O ministro do STF (Supremo Tribunal Federal) Luís Roberto Barroso prorrogou até 31 de outubro a suspensão de despejos e desocupações por causa do agravamento da pandemia. Ele justificou a decisão com a tendência de alta de casos de Covid-19 no país. O magistrado entende que, após a superação da crise sanitária, deverá haver uma transição para a retomada das remoções.

No entanto, a medida não é válida para as ocupações consideradas recentes.
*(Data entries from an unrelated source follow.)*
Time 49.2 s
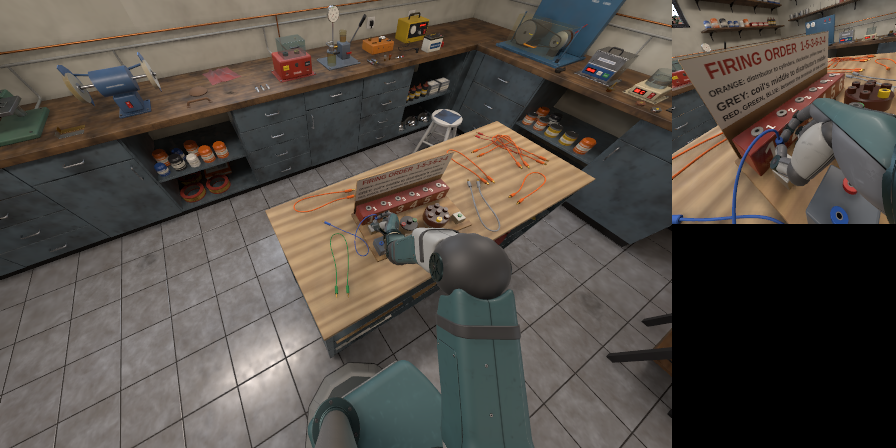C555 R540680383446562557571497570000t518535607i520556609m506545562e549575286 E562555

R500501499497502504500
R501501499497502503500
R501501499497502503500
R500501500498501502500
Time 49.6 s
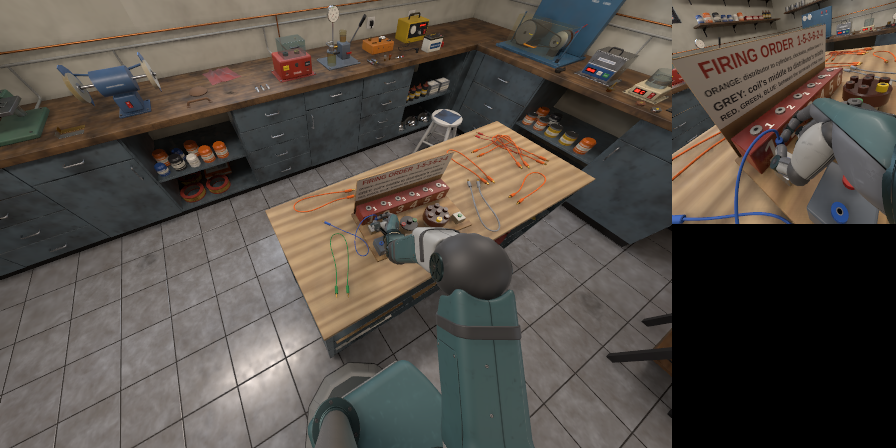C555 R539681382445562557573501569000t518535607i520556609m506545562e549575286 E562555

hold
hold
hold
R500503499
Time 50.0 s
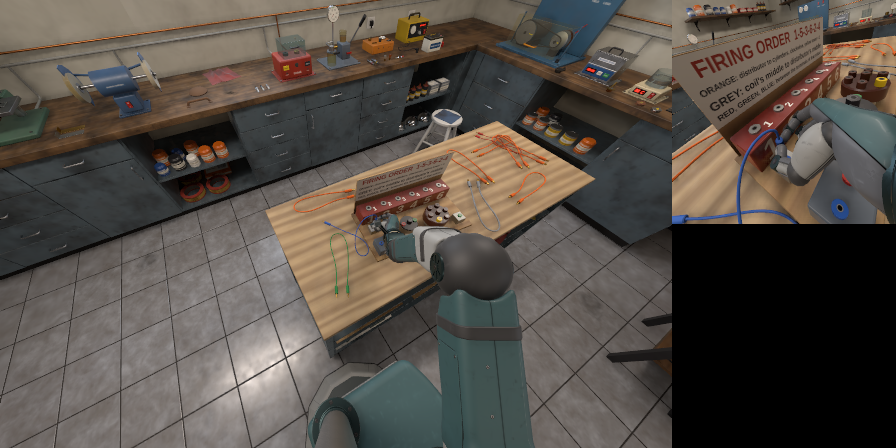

“Temos notado um expressivo número de despejos, com decisões do Judiciário, mesmo com a liminar do STF. Essas famílias ficam em situação de rua, sem nenhuma resposta do poder público. Às vezes, ficam sem ter o que pôr na mesa porque não há alternativa de moradia”, lembra a coordenadora.
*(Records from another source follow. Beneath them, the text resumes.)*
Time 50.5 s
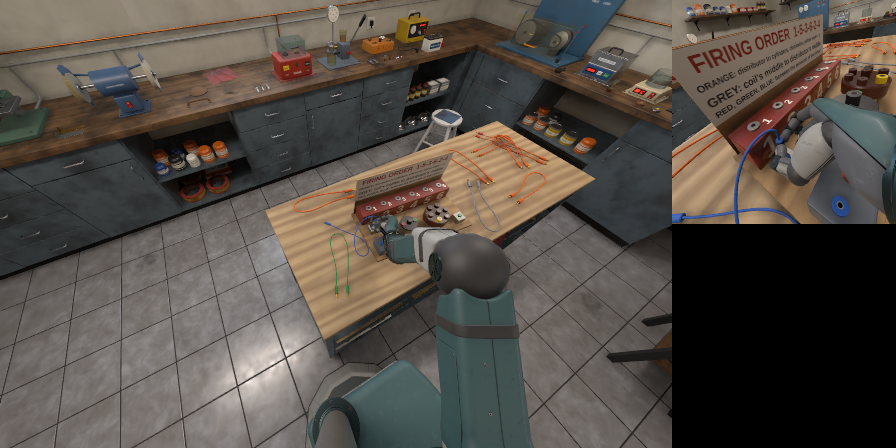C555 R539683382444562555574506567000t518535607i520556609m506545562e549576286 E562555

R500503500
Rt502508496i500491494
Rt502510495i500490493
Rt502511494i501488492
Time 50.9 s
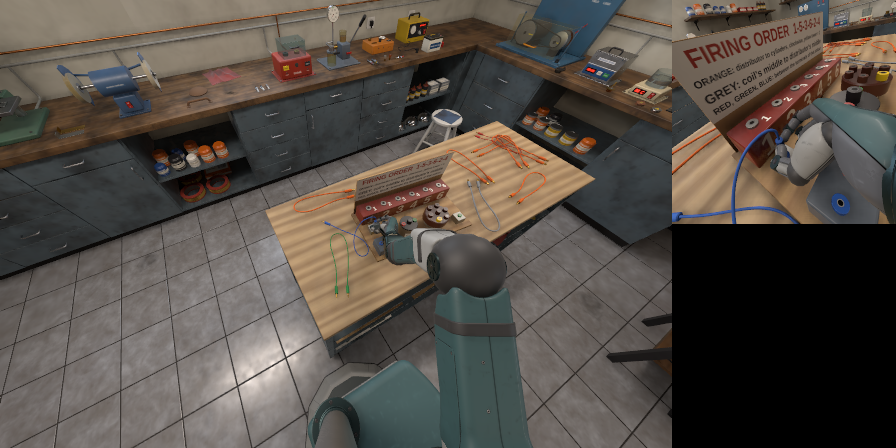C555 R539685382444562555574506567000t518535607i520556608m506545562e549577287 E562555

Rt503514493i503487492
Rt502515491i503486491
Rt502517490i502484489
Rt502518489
Segundo Raquel Ludermir, em alguns casos, é possível estender a proteção legal às famílias ameaçadas de despejo por causa da emergência sanitária, até mesmo por insegurança alimentar. 

A opção para as famílias de baixa renda é procurar a Defensoria Pública do Estado para ter acesso às informações do processo antes das ações de remoção.
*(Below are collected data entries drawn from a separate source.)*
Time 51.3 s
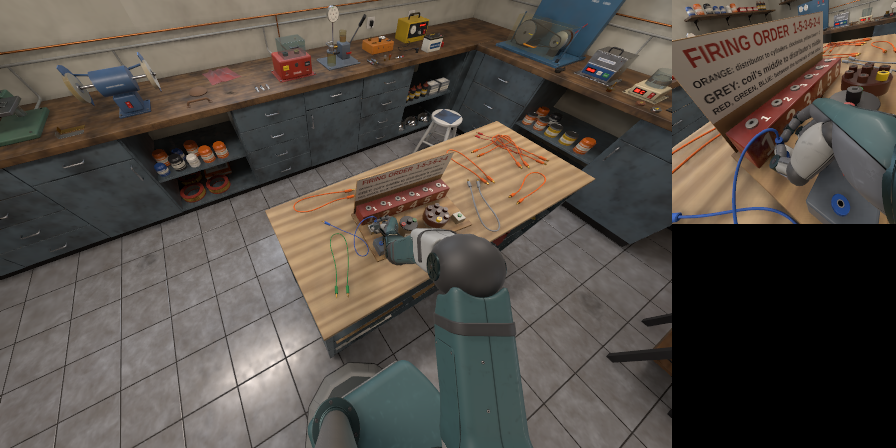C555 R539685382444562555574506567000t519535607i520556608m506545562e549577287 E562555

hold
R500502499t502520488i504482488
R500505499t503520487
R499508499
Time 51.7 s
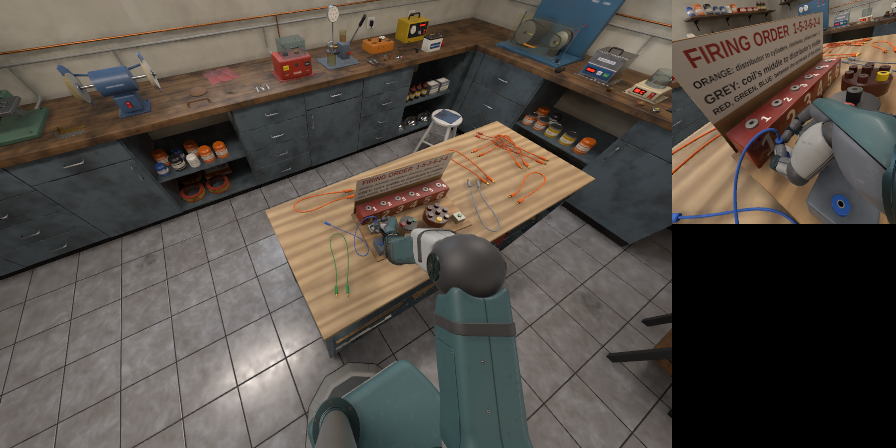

Em alguns casos, as ações de despejo envolvem violência física e prisões consideradas arbitrárias, além de coação das famílias e lideranças comunitárias, com a presença da força policial no território para inibir reações.

Em dois anos, a Campanha Despejo Zero conseguiu evitar 120 remoções, o que permitiu a manutenção de moradias para mais de 24 mil famílias.

Nos estados

De acordo com o levantamento da Campanha Despejo Zero, o aumento dos despejos é alarmante nos estados de São Paulo, Rio de Janeiro e Amazonas. Foram desabrigadas 6.279 famílias paulistas, 5.590 fluminenses e 4.031 amazonenses.

O número de famílias despejadas no Ceará, Paraná, Goiás e Pernambuco também chama a atenção. Os motivos variam. No caso de São Paulo, por exemplo, é a alta concentração populacional e, no Amazonas, as famílias têm dificuldade de acesso à informação e há ações de remoção que envolvem mais de 2.000 pessoas.

Já São Paulo, Amazonas e Pernambuco são os estados onde mais famílias estão ameaçadas de perder a moradia, com 45.183 ocorrências, 29.391 e 19.278, respectivamente.

O problema é recorrente também na Paraíba, Rio Grande do Sul, Paraná, Ceará, Pará, Rio de Janeiro e Goiás.

Impactos

Não ter um comprovante de residência causa outros impactos nas famílias, uma vez que, a partir da moradia, elas têm acesso à escola, postos de saúde e demais serviços sociais. As crianças são as mais prejudicadas.

“Sem moradia, vai passar frio, fome, perder o lazer, também educação. A remoção causa traumas psicológicos nas crianças ao ver as casas sendo destruídas. Não há perspectivas para as famílias em um contexto de crise econômica, queda de renda, desemprego e pandemia”, ressalta Raquel Ludermir.

Muitos dos lares são chefiados por mulheres, “mães solo”, que não conseguem trabalhar porque não encontram creche para os filhos por causa da falta de endereço. Sem renda, não podem pagar aluguel, e o ciclo se repete.  

De acordo com projeção feita no estudo, a população de rua no Brasil pode quadruplicar com o aumento dos despejos diante do atual cenário. O perfil da pessoa em situação de rua já mudou, com mais mulheres, crianças, idosos e famílias inteiras.

“Moradia adequada é estar protegida do despejo. É o mínimo do mínimo. Imagina dormir com medo de perder o teto da noite para o dia. É um cenário devastador”, finaliza a coordenadora Raquel Ludermir.